不过,刚想到大王子,漠瀚便出现在回廊的尽头。他看到站在庭院中的池安和叶秉烛,漠不关心地转回视线,似乎根本不在意自己的使臣和别国大将军之子在谈什么,径直与两人擦肩而过。
日头正盛,午时已到。叶秉烛与漠瀚迎面而过,他蓦地看到了一抹红色的身影。
红衣的女鬼阿朵其娜紧紧攀在漠瀚的背上,双手掐住漠瀚的脖颈,指甲锋利,长发披散,面容狠厉。她似乎没有神智,只知道缠着自己生前最恨的人,一心要他的性命。
可透过女鬼披散的长发的间隙,叶秉烛看清了她的脸。那是一张很熟悉的面庞,记忆里一直是带着温柔的笑。
在边城的兵荒马乱中,这样不带恶意的笑容很少,所以叶秉烛记得很清楚。
她……竟已经死了?

要在皇城寻一个人,说难不难,说易不易。要在皇城寻两个妖鬼,亦是如此。
墙子铁了心要寻到“叶秉洲”和阿璨,几乎动用了他在皇城的全部“妖际关系”,但诡异的是,他们两个就像是蒸发消失了一般,踪影难觅。
阳界寻不到,阴界也寻不到,像是一滴水融入了茫茫大海。
昭妃娘娘不甚在意地倚在回廊的美人靠上,仪态万千地欣赏自己指甲上的蔻丹,唇上口脂嫣红夺目。她闲闲地说:“找不到就找不到呗,只要不惹到老娘头上,你们那些无聊的恩恩怨怨,关本宫什么事情呢?”

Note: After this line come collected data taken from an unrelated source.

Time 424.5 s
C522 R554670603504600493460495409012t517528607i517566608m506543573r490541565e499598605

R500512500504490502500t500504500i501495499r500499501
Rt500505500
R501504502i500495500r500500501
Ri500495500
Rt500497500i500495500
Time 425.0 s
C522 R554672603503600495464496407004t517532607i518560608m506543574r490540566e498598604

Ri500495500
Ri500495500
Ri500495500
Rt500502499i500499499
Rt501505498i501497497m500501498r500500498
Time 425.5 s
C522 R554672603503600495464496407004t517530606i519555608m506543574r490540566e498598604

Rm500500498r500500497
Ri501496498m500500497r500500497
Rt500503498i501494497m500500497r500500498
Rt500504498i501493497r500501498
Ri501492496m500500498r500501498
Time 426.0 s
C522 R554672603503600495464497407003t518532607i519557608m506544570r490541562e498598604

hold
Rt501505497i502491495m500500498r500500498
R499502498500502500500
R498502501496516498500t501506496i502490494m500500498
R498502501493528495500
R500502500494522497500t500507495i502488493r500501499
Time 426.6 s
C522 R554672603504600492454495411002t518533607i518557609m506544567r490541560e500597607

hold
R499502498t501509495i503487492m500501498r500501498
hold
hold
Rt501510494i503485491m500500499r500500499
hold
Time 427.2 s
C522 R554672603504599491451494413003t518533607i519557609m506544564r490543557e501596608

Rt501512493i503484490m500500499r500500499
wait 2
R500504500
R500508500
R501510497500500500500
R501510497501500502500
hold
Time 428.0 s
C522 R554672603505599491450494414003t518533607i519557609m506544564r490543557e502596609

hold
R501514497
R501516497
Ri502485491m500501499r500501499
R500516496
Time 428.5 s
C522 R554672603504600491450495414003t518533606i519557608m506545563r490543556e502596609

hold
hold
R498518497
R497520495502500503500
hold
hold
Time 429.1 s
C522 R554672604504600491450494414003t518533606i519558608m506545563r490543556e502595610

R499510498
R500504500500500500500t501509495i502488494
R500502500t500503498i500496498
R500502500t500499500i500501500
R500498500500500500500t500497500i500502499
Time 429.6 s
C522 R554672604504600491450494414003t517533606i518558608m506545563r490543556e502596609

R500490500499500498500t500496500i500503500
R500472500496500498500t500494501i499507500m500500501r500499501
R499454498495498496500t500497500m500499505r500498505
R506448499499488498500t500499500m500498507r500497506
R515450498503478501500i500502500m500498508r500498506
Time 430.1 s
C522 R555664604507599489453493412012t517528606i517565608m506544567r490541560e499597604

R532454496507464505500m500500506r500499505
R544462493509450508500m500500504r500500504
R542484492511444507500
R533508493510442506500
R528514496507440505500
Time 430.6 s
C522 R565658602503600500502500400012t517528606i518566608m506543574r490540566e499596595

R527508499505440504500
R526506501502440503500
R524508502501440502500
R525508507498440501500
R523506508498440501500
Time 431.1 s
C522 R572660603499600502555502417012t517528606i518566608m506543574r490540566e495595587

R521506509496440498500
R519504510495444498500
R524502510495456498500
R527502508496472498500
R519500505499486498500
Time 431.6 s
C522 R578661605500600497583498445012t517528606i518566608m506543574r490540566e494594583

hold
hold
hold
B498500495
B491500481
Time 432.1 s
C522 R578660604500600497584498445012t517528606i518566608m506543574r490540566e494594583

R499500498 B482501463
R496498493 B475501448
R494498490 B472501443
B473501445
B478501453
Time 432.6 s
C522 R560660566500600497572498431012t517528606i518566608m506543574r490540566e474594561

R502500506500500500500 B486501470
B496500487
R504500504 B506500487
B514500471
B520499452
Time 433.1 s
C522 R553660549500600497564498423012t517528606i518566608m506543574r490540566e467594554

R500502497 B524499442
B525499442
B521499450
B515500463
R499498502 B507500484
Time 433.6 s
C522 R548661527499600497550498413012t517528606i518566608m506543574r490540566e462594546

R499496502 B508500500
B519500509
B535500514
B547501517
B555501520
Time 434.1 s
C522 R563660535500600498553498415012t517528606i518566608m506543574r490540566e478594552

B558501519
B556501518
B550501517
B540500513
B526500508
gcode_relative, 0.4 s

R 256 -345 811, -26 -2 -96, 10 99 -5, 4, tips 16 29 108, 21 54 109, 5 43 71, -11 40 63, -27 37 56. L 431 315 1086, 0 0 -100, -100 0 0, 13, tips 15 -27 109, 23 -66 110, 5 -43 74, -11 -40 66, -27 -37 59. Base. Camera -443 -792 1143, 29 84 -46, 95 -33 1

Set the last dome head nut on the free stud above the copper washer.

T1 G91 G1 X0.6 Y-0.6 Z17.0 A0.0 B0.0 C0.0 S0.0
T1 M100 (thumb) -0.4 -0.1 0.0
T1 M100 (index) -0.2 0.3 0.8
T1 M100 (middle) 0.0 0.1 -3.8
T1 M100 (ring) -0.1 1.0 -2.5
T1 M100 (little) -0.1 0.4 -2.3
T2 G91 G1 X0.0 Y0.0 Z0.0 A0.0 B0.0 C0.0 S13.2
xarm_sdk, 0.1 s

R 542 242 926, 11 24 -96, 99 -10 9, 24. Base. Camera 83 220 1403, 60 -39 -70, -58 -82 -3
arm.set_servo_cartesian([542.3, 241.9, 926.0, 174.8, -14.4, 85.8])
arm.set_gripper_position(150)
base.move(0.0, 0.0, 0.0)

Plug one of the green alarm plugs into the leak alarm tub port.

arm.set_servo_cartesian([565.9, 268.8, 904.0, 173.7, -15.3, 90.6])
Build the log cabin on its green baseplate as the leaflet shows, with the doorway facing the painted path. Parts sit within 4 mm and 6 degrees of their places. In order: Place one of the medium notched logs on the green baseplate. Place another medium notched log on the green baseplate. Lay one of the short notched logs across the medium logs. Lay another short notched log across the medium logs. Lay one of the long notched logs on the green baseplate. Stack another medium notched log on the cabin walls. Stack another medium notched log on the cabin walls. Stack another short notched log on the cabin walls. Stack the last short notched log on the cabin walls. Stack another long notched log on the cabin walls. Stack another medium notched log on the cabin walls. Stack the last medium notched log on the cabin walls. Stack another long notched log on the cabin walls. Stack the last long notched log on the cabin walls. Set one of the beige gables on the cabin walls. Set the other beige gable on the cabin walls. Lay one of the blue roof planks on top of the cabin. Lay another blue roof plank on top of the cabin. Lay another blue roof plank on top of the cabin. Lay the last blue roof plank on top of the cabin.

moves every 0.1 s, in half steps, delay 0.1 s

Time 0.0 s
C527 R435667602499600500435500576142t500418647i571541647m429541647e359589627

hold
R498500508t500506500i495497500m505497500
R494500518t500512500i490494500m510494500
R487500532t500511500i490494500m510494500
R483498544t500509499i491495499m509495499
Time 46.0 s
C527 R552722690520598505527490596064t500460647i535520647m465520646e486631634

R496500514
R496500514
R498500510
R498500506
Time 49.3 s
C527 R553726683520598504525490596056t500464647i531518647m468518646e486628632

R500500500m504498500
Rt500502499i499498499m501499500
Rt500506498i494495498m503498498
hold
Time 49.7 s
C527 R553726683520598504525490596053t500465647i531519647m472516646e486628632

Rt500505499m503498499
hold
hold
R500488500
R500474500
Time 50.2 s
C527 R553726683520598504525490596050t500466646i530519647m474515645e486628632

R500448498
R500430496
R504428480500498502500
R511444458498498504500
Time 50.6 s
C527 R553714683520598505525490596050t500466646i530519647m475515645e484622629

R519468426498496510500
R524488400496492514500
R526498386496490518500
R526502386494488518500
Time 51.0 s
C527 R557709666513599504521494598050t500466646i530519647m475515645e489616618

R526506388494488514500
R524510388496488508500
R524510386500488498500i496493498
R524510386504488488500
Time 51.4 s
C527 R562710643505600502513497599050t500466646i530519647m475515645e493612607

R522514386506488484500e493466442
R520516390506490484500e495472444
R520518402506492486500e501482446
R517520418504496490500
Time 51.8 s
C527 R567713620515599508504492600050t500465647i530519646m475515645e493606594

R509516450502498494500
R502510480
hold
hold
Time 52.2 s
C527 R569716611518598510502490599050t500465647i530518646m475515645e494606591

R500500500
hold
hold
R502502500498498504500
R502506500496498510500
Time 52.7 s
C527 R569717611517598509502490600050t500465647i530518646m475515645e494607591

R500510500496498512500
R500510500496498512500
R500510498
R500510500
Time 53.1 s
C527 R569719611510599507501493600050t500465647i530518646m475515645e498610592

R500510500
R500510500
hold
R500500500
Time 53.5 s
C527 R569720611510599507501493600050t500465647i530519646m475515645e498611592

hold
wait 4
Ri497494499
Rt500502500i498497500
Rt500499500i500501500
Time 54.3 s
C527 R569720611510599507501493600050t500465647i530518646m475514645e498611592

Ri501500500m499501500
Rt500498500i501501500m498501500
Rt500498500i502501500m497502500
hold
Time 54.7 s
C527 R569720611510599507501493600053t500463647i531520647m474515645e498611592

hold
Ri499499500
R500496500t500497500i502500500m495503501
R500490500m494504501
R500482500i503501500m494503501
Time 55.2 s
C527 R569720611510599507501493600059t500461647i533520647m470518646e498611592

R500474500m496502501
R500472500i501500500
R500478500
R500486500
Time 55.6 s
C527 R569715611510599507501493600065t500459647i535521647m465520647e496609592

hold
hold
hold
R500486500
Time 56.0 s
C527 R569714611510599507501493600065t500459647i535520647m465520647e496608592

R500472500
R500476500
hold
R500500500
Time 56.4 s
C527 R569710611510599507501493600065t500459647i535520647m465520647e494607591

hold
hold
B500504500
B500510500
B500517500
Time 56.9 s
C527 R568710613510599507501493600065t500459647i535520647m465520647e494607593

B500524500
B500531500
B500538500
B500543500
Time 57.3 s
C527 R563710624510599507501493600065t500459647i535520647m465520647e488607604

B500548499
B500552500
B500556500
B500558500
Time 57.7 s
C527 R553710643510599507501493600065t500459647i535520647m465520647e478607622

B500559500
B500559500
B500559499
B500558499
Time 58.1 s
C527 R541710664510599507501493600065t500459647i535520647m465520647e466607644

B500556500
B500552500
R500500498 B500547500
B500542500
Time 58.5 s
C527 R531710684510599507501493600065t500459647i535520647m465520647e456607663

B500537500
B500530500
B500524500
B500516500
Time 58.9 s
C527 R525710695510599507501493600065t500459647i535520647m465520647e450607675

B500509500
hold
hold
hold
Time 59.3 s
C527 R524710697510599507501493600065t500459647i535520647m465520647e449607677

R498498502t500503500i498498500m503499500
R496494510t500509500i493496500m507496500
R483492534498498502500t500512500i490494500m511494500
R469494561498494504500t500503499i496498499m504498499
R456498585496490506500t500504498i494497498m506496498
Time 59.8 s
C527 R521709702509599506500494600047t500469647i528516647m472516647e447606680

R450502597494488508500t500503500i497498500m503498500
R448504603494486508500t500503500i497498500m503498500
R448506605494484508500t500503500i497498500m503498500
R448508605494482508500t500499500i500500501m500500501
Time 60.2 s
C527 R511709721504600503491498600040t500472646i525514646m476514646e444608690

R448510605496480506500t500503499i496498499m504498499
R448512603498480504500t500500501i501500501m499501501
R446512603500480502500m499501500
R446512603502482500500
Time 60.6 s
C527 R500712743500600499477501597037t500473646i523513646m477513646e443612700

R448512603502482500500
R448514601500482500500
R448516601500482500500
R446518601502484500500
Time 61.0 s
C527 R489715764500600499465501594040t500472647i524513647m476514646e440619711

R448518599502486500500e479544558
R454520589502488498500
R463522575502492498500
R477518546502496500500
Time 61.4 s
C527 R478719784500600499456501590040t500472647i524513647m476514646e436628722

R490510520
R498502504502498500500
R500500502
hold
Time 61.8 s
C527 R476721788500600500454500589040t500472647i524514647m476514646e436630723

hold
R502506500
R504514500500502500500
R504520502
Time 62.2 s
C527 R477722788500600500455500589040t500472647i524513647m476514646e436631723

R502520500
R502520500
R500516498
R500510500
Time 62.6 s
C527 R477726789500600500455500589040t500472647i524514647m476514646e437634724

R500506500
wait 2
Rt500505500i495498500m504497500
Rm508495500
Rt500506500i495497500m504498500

一身绿衫的花妖连碧认同地点点头,鬓边的荷花簪子也跟着摆动。她说道:“就是,我们花妖很柔弱的,若是单独撞上了歹妖,岂不是很危险。”
“我看你就是贪生怕死!”另一个灰扑扑的小妖撇嘴,“前段时间常有妖鬼失踪,我怀疑就和这伙歹徒有关!在我们的地盘上闹事,我可不答应!”
连碧对这个过分激昂的少年给予一个白眼,嘴里喃喃着骂:“臭王八。”
少年一听,当即恼怒地与连碧斗做一团。
墙子不由得有些后悔。这池子里的乌龟和莲花,凑到一起总打架,他竟敢委托这两尊大瘟神找人……哎!
“其实要找他们并不难。”杨絮见墙子投来催促询问的目光,才继续道,“吸人脑髓这样的事情,我也从未听说过,更不知怎样的妖鬼才能做到。但那两个妖鬼费尽心思,混进皇城,必然有所图谋。有所图谋便会有所行动,有行动便会露出蛛丝马迹。我们总能顺着线索寻到他们。”
墙子坐在檐廊的扶手上,身子微屈,手肘撑在膝盖上,像是一个蜷缩的姿势。